Poi, qualche altro siparietto con calciatori avversari (iconico quello con Vinnie Jones che gli strizza i “gioielli” di famiglia): ne ha fatte tante Paul.
Ma, sinceramente parlando, niente a che vedere con ciò che ha combinato fuori dal campo.
La lista degli scherzi assurdi a compagni, magazzinieri e persino ai suoi allenatori è lunghissima. Dal defecare nei calzini e nelle scarpe al presentarsi completamente nudo alle riunioni o nei viaggi in pullman; dal chiudere a chiave dentro casa compagni di casa allo sparire durante gli allenamenti: cose che se non le avessero raccontate più persone si farebbe fatica a credere.
E poi ancora evasioni fiscali, festini a base gin, vodka, whiskey o brandy anche prima delle partite, dipendenza da droghe, da sciroppi per la tosse e da Red Bull (è arrivato a berne 50 lattine al giorno), aggressione a paparazzi, tifosi investiti, risse con il suo amico storico Jimmy ‘cinquepance’ Gardner, prigione, ricoveri… Una vera e propria autodistruzione.

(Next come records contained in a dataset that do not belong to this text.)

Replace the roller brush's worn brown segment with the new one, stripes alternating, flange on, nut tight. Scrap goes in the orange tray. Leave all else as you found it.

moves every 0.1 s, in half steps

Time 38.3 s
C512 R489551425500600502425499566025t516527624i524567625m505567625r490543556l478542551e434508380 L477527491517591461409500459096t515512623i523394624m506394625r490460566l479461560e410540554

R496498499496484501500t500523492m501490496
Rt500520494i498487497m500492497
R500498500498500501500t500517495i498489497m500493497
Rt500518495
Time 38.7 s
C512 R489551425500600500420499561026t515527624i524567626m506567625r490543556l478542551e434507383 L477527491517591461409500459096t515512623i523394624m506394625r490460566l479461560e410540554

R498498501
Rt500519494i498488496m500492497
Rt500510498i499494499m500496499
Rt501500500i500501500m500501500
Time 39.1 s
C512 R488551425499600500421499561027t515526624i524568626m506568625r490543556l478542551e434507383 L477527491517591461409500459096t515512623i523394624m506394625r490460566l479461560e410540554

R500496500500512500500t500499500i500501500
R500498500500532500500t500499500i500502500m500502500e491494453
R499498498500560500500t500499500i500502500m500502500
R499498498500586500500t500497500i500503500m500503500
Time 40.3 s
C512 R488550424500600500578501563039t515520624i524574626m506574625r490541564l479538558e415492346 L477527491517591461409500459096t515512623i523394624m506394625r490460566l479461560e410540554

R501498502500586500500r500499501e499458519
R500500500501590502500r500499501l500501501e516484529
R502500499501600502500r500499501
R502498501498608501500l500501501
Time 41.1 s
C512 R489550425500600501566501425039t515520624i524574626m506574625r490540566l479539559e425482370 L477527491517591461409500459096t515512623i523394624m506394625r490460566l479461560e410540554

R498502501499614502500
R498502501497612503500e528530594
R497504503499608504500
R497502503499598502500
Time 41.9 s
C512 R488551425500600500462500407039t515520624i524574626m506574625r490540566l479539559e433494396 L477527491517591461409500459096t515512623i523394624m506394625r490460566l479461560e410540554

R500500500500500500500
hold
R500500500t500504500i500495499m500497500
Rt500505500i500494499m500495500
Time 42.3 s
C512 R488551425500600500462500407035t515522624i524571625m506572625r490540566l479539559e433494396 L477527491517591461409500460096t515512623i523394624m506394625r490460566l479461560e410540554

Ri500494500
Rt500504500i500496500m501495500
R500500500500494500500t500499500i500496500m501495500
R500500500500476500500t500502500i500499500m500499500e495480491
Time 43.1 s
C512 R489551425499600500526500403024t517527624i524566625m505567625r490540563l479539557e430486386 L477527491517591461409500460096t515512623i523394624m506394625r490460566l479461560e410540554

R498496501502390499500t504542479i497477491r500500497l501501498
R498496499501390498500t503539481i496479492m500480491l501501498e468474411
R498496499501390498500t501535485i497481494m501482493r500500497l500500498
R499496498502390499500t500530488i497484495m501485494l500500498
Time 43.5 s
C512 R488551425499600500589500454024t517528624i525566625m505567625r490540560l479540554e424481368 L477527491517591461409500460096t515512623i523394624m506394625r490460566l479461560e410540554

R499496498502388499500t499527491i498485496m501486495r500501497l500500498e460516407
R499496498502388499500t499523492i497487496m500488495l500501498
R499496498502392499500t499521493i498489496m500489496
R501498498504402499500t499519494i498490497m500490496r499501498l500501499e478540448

“Mi faceva diventare matto”
Ciò che ne viene fuori è una carriera altalenante di un calciatore forte e simpatico ai più, ma terribilmente instabile. Le parole di Dino Zoff, suo allenatore ai tempi della Lazio, lo confermano: “Mi faceva diventare matto, ma anche sganasciare dalle risate. Non sapeva nascondere i propri sentimenti perché aveva un temperamento d’artista, e come tutti gli artisti alternava colpi geniali a lunghi momenti in cui si rivelava un completo disastro…”.
Ancora oggi, a 55 anni, si sentono a fasi alterne storie sul suo conto di bravate, ricoveri improvvisi, fughe nei pub (l’ultima durante la quarantena per il covid19, infrangendo il lockdown) e di riabilitazioni e ritorni in carreggiata (ha partecipato anche alla versione italiana del Reality Show dell’Isola dei famosi).
Ciò che alla fine dei conti emerge è che, il suo, purtroppo, è un circolo vizioso che non sembra avere fine.